Infant statistic data from North Carolina
Description
Individual-level infant mortality data on 20000 randomly selected births of female babies in the U.S. state of North Carolina, in 2008, together with polygons describing the county shapes.
Usage
data(infants)
data(NC.polys)
Format
infants
is a 20000 row data frame with the following columns:
- county
Number code identifying North Carolina county in which birth occurred, and matching
names(NC.polys)
. It can take 100 possible values.- age
Age of mother.
- wksgest
Completed weeks of gestation.
- marital
Equal to 1 if married, and 0 otherwise.
- grams
Infant's birth weight.
- lbw
Equal to 1 if infant's birth weight < 2500 grams, and 0 otherwise.
- ethnicity
Four categories of ethnicity: White, Hispanic, Black, Other.
- educ
Education of mother: Primary, Secondary, Tertiary.
- smoke
Equal to 1 if smoker, and 0 otherwise.
- firstbirth
Equal to 1 if it was the mother's first birth, and 0 otherwise.
- ptb
Equal to 1 if completed weeks of gestation < 37.
NC.polys
contains the polygons defining the areas in the format described below.
Details
The data frame infants
relates to the counties whose boundaries are coded in NC.polys
.
NC.polys[[i]]
is a 2 column matrix, containing the vertices of the polygons defining the boundary of the ith
county. names(NC.polys)
matches infants$county
(order unimportant).
Source
The data were compiled by the North Carolina State Center for Health Statistics (https://schs.dph.ncdhhs.gov/).

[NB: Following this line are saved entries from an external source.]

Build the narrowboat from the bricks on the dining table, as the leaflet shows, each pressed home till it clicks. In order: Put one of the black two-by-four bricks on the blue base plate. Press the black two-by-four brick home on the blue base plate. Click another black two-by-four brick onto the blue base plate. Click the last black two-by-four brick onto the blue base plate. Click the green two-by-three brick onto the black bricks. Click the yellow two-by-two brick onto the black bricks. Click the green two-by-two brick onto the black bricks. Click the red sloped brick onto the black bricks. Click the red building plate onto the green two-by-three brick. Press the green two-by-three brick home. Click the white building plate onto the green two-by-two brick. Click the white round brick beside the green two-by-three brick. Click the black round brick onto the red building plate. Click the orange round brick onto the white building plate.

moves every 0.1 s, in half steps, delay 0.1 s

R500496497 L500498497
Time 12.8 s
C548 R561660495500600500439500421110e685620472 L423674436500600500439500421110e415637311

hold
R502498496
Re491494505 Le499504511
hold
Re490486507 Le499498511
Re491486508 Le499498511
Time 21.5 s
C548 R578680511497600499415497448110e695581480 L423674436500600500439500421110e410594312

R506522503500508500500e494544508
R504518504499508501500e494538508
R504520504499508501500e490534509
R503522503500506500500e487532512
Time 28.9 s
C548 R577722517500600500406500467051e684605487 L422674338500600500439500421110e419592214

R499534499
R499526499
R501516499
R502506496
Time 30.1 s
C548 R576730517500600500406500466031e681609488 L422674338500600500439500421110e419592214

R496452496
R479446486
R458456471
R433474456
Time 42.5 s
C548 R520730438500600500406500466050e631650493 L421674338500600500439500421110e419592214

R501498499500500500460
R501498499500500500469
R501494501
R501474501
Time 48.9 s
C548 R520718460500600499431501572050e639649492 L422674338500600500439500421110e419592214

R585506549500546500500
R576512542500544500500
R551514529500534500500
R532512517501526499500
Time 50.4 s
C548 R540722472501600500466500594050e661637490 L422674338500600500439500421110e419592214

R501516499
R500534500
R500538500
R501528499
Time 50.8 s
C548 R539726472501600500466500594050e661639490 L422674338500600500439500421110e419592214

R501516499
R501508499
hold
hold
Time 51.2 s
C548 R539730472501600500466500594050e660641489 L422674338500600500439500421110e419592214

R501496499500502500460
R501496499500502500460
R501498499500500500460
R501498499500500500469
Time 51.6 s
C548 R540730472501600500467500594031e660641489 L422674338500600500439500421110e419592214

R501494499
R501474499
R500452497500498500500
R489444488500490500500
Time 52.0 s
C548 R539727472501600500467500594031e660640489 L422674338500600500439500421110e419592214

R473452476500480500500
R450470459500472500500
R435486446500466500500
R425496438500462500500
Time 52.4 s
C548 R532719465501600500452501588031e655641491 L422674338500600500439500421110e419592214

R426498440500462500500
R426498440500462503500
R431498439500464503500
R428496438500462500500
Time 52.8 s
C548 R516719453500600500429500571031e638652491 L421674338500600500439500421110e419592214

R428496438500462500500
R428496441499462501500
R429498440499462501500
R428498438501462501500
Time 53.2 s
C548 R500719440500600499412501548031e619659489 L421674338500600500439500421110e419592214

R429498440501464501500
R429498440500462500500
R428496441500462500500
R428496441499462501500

MEPS: Medical Expenditure Panel Survey (year 2012)
Description
Subsample of the 2012 MEPS data, collected and published by the U.S. Agency for Healthcare Research and Quality.
Usage
data(meps)
Format
meps
is a 10638 row data frame with the following columns:
- general
General health: 1 excellent, 2 very good, 3 good, 4 fair, 5 poor.
- mental
Mental health (as above).
- bmi
Body mass index.
- income
Income.
- age
Age.
- gender
Male 1, Female 0.
- ethnicity
1 white, 2 black, 3 native american, 4 others.
- education
Education in years.
- region
1 Northeast, 2 Midwest, 3 South, 4 West.
- hypertension
Equal to 1 if hypertension present and 0 otherwise.
- hyperlipidemia
Equal to 1 if hyperlipidemia present and 0 otherwise.
- dvisit
Number of doctor (physicians) visits.
- ndvisit
Number of non doctor visits (non-physician providers).
- dvexpend
Expenditure on doctor visits.
- ndvexpend
Expenditure on non doctor visits.
Source
https://meps.ahrq.gov
Civil war data
Description
Civil war data from Fearon and Laitin (2003).
Usage
data(war)
Format
war
is a 6326 row data frame with the following columns:
- onset
equal to 1 for all country-years in which a civil war started.
- instab
equal to 1 if unstable government.
- oil
equal to 1 for oil exporter country.
- cwar
equal to 1 if the country had a distinct civil war ongoing in the previous year.
- gdp
GDP per capita (measured as thousands of 1985 U.S. dollars) lagged one year.
- ncontig
equal to 1 for non-contiguous state.
- nwstate
equal to 1 for new state.
- lpop
log(population size).
- lmnt
log(mountainous).
- ethfrac
measure of ethnic fractionalization (calculated as the probability that two randomly drawn individuals from a country are not from the same ethnicity).
- relfrac
measure of religious fractionalisation.
- poldem
measure of political democracy (ranges from -10 to 10) lagged one year.
Source
Data are from:
Fearon J.D., Laitin D.D. (2003), Ethnicity, Insurgency, and Civil War. The American Political Science Review, 97, 75-90.